My prescription for your players, regardless of level, is to work on as many as possible “animal walks” and to integrate functional training into your seasonal training plan. Establish training sessions that involve crawling, hopping, scrambling both forwards, sideways and backwards. These ambulations should progress to movements that include accelerations and decelerations and varied terrains and elevations as progressions to this already difficult training. Also, seek movement challenges that stress and work on balance, stability and dealing with unbalanced forces. These activities will create the need to roll, tumble, glide, stabilize, rotate and even jump. And don’t forget to provide environments for your players to become comfortable with falling and recovery. Re-establishing fully balanced and ideal athletic postures and understanding the centre of balance/mass are takeaways that will pay dividends on the ice. Please note that these activities can be trained off the ice and then re-established on ice.

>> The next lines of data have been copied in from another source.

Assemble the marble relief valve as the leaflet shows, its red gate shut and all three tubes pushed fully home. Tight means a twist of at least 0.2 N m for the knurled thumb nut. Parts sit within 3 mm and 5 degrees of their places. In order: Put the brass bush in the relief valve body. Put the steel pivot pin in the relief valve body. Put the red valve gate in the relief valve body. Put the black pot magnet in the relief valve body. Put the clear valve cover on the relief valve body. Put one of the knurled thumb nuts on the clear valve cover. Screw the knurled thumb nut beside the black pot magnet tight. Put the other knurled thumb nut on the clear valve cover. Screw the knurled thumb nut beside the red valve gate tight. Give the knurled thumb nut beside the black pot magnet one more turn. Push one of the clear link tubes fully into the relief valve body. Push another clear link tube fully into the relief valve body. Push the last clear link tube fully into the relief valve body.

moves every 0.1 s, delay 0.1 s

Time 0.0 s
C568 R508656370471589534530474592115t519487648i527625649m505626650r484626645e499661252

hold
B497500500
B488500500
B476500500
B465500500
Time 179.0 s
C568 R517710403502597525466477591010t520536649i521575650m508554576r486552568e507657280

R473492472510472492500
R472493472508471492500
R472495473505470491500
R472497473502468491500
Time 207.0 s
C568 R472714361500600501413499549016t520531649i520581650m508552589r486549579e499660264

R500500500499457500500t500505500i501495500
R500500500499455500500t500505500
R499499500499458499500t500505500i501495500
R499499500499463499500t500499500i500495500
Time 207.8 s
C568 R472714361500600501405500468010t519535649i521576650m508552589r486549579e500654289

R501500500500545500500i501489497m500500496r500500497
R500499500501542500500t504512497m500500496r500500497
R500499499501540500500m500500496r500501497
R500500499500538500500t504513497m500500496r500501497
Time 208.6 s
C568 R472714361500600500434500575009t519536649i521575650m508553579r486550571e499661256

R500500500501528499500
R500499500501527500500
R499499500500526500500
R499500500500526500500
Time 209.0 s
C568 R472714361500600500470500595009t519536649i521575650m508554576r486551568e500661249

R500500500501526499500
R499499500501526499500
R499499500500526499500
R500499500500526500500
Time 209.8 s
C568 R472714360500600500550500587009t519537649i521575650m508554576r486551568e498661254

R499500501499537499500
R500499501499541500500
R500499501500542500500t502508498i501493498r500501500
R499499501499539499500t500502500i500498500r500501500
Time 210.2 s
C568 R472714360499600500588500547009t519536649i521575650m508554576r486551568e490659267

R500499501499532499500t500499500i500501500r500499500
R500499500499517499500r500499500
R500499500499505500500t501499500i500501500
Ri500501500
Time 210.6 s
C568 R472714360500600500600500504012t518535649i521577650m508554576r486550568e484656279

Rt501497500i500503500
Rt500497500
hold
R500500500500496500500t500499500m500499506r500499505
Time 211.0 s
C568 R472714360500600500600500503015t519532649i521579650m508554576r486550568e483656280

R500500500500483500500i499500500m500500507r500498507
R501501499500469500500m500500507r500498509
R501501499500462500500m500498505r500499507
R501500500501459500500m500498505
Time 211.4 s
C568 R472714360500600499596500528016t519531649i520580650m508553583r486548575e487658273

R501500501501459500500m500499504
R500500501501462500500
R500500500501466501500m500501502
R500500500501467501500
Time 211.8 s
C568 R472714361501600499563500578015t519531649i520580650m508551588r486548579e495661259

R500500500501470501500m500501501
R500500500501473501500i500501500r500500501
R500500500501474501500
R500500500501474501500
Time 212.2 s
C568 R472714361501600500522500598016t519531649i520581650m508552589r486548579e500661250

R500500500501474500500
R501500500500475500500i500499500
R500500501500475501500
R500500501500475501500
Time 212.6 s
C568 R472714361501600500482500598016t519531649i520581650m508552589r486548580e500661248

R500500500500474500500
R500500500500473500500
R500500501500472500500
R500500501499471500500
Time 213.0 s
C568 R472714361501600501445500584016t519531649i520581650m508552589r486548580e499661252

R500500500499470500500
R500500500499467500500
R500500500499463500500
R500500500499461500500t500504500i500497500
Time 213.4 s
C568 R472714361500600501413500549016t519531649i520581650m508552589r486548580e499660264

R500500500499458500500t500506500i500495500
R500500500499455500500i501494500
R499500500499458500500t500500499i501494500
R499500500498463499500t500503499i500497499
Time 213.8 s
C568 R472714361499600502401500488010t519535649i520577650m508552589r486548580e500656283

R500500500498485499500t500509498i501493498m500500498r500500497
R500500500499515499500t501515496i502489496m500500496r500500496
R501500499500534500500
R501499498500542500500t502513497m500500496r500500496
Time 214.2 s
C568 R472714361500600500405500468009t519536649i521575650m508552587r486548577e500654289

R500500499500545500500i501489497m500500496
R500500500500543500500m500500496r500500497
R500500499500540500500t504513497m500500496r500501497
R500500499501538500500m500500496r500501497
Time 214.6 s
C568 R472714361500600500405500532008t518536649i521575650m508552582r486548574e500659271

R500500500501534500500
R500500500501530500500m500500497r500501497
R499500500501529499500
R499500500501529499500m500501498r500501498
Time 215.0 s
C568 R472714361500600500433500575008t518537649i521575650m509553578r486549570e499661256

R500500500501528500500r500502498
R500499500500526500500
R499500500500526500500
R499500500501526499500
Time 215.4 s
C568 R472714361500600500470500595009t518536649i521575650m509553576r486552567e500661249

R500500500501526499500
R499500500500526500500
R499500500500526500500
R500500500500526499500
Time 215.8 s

Plan for time in practice for players to develop and train agility, balance, stability and the coordinated use of the above-noted abilities. Basic movement training should also include pushing, pulling, loading and unloading (bilateral emphasis and unilateral emphasis) training. Opportunities to brace, lean and couple can be found in many compete-type drills and/or in many small area games. The outcome…application, in multiple game situations (offence and defence) like when competing for pucks, checking and creating time, space and scoring chances.

This physical literacy is best acquired or learned by players when it is implicitly learned and (seemingly) spontaneously applied. For example in a small area even-strength low corner 3v2 or 4v3 game; because of the limited space, players must find methods to use their bodies to protect the puck. These provided practice situations include the use of static and dynamic balance and advanced methods of recovery from unbalancing forces. Picture when offensive players encounter collisions, body contact and checking in these simulations. Not to mention the multitude of skating and puck skills tactically applied in a simple game.

So-called “donor sports” can also be utilized by coaches to establish basic movement skills for ice hockey. These sports should not be underestimated because of the demand they place on participants. For example, in combative sports like judo and wrestling, the requirement to deal with internal and external loads and the need to use techniques like guarding, close contact and movement in relation to others can be taken and applied to hockey. In addition, tactics including leading (creative/offensive actions) and in reaction (reactive/defensive actions) are also valuable teachables for ice hockey. The opportunity to discover and then apply these skills to hockey is immense and the advantage for application to individual, group and team tactics is profound.

Explore and plan for the use of these modern methods of teaching and coaching for when we can get back into rinks and gyms with players. Apply them frequently throughout the season. You and your athletes’ benefit is assured.